Illegal dwellings, polluting septic systems and false claims on land for sale are souring Goulburn’s unprecedented development boom.
Residents unable to travel within Australia or abroad during COVID-19 lockdowns are spending more of their leisure time on rural blocks and getting into trouble building accommodation and services such as septic tanks without planning approvals.
Goulburn Mulwaree Council’s director of planning and environment, Scott Martin, said land could be advertised falsely as suitable for a “weekender”.
“There is actually no such thing as a weekender,” he said. “They are either a house or they are not. Unless that land has a dwelling entitlement, it is very difficult to get anything approved.
“We are trying to resolve as many issues as we can, but as quickly as they are resolved, we get more in the door.”
One development heading to the Land and Environment Court of NSW includes an enormous metal shed on Middle Arm Road near Goulburn.
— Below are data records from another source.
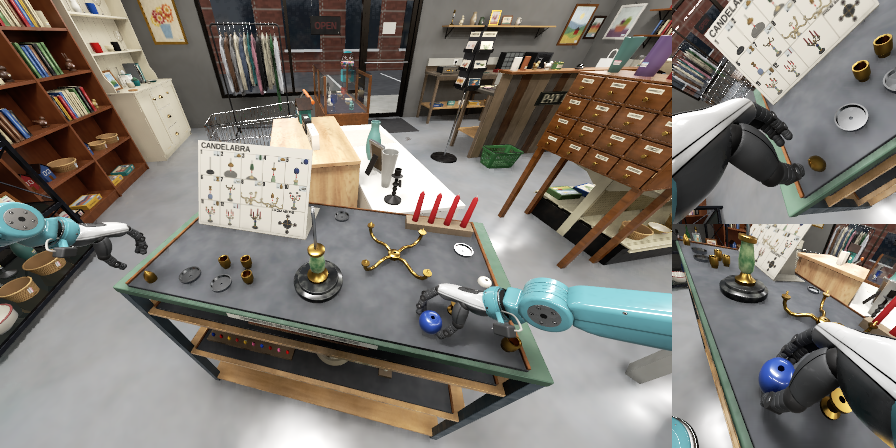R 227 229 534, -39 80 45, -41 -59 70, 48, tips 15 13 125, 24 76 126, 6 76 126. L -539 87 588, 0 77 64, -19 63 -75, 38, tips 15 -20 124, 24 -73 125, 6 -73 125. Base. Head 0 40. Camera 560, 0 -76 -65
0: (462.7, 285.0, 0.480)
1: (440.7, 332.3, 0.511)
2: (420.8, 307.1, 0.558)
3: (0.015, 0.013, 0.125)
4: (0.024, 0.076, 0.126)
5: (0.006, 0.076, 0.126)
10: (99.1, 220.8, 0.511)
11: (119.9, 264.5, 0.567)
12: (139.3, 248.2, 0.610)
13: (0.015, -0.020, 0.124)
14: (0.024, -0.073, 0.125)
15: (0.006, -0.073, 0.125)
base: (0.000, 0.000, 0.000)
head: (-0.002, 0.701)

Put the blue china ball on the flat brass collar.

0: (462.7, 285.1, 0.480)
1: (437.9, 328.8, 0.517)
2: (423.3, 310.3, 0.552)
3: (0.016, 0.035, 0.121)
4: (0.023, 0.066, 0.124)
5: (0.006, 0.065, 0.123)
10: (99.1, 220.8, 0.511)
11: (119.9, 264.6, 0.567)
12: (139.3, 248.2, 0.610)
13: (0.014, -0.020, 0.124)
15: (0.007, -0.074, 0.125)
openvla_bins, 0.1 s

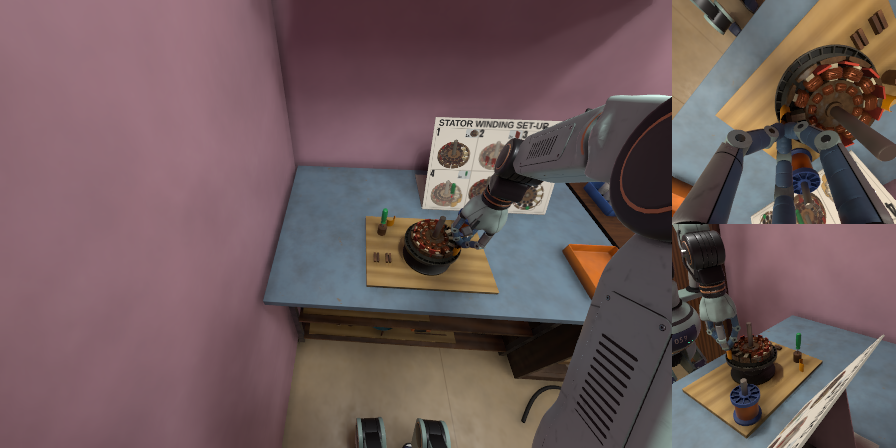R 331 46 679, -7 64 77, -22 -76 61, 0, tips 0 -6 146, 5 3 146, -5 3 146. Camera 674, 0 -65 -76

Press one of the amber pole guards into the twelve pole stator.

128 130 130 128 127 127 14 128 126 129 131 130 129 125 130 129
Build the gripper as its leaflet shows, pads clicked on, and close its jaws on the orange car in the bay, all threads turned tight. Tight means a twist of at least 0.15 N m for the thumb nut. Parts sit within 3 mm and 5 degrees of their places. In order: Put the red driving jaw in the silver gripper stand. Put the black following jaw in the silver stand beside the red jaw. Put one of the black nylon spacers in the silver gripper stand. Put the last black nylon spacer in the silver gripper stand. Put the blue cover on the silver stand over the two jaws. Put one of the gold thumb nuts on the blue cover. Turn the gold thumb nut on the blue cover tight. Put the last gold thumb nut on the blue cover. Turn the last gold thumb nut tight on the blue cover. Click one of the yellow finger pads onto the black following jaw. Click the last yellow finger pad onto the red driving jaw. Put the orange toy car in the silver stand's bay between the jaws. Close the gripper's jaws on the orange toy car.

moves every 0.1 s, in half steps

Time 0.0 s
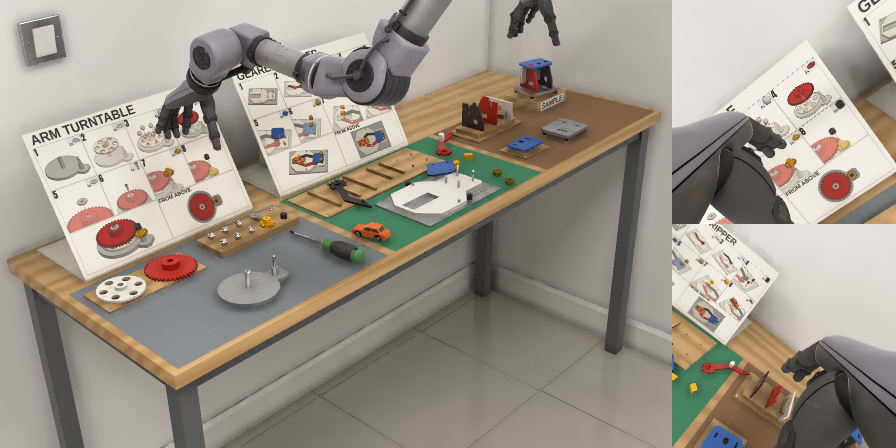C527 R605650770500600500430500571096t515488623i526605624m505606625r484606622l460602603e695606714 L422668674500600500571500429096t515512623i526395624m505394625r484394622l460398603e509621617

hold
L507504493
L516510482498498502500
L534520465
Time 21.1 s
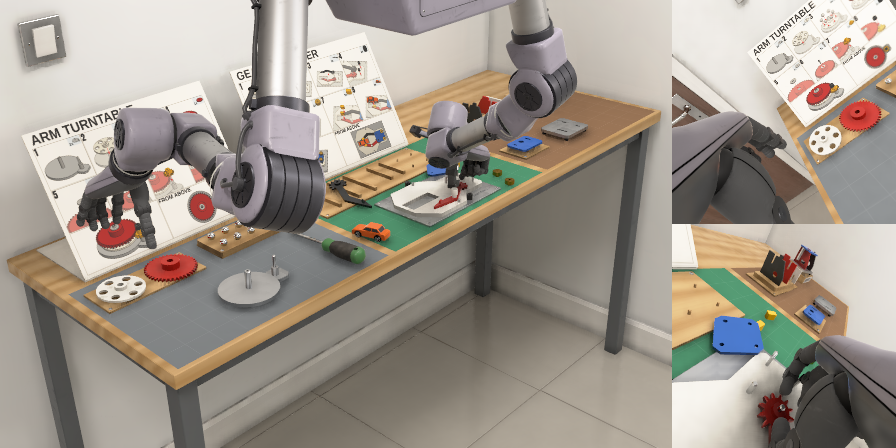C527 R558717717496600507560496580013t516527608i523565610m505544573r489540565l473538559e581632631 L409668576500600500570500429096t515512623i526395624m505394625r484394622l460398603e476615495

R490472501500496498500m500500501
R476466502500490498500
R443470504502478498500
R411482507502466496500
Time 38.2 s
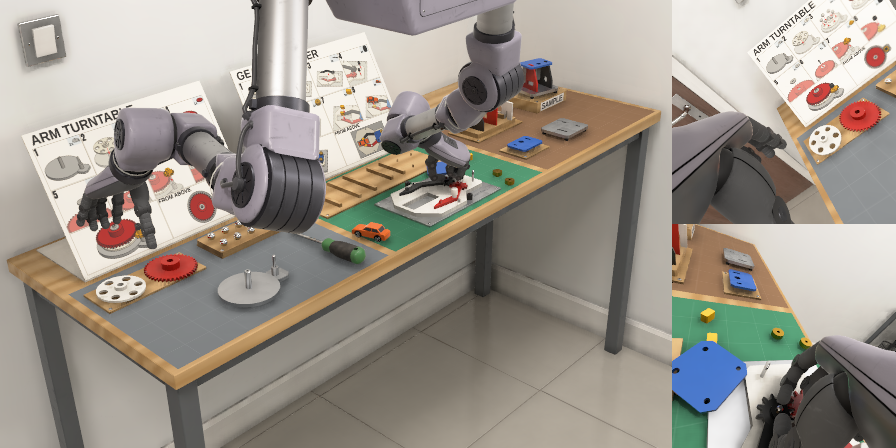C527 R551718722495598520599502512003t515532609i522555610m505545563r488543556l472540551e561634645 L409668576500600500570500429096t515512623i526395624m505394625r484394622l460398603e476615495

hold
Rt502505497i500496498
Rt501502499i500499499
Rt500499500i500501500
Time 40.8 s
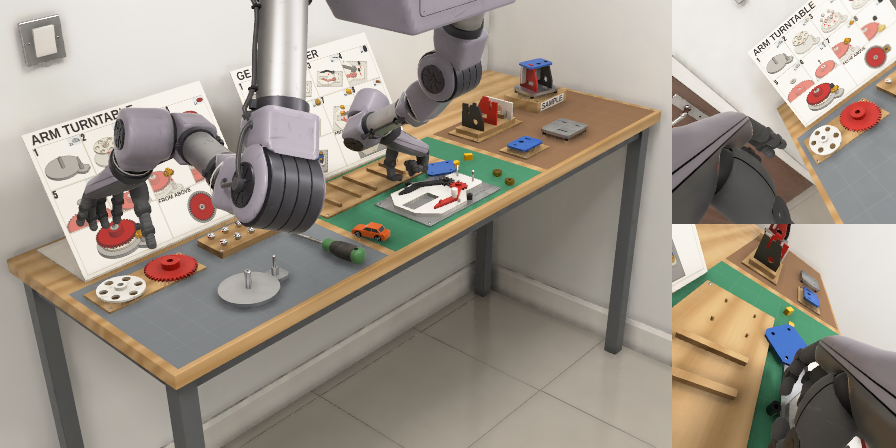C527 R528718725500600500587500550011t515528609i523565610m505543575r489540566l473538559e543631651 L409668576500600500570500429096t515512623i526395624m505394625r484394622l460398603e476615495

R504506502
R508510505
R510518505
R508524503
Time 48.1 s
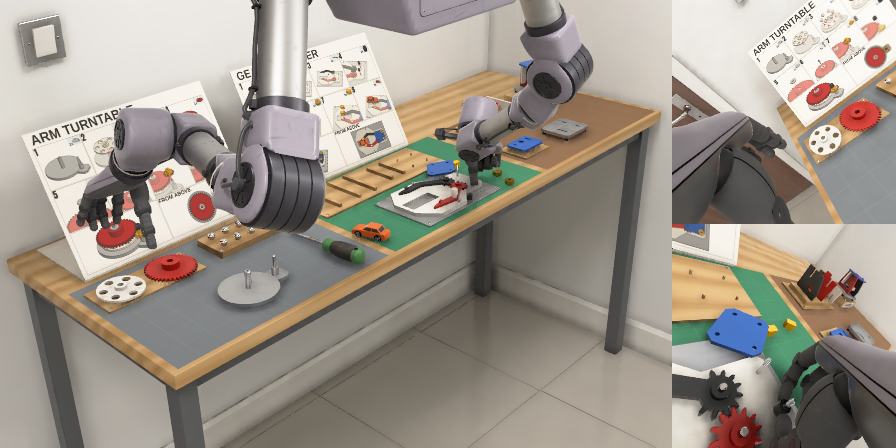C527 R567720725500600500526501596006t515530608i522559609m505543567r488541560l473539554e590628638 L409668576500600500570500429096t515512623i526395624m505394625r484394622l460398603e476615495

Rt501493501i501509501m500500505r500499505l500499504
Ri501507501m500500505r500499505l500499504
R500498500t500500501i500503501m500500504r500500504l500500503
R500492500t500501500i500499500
Other breaches include granny flats in garages, junk yards, derelict car storages and food waste storages.
Council has stepped up fines and reminded the property sector that compliance officers are no pushovers. A comprehensive update on 31 compliance issues in the Goulburn Mulwaree region includes a landowner at Pomeroy refusing entry for inspection of an illegal conversion of a garage into a dwelling, pool and septic system.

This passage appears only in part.